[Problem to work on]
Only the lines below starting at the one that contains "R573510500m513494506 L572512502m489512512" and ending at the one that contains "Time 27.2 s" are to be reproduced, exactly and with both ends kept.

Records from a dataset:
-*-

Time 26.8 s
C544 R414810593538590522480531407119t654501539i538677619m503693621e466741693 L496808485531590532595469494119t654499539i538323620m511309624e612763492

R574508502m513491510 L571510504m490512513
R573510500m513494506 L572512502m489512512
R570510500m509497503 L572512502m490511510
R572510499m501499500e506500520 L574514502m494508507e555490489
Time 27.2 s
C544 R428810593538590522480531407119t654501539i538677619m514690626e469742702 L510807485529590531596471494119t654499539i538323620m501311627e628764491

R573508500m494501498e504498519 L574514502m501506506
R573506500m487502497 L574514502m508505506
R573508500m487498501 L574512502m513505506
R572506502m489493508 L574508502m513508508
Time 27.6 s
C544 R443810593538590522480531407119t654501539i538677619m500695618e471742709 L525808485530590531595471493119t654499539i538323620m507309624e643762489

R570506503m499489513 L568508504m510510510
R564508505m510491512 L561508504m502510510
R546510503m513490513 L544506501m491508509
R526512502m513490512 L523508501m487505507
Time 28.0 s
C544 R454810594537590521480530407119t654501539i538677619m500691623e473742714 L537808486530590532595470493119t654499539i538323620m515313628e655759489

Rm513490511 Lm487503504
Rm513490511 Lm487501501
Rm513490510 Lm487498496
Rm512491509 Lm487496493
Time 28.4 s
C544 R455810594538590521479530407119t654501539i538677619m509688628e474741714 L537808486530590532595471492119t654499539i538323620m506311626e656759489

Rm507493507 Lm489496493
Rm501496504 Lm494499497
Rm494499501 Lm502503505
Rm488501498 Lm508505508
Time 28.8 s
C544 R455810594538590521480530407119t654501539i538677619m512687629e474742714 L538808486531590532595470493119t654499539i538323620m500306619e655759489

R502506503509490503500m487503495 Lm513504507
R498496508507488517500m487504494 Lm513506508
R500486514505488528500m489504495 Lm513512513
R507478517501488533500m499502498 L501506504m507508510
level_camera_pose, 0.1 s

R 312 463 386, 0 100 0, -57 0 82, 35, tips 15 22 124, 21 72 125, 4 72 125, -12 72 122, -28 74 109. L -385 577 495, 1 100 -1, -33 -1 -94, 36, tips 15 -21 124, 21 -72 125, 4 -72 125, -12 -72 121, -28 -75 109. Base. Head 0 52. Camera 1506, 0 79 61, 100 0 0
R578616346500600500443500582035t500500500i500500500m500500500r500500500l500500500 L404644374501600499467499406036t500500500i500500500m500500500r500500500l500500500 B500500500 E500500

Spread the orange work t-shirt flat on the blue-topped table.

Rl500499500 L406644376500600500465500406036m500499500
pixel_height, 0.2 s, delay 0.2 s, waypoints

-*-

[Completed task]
R573510500m513494506 L572512502m489512512
R570510500m509497503 L572512502m490511510
R572510499m501499500e506500520 L574514502m494508507e555490489
Time 27.2 s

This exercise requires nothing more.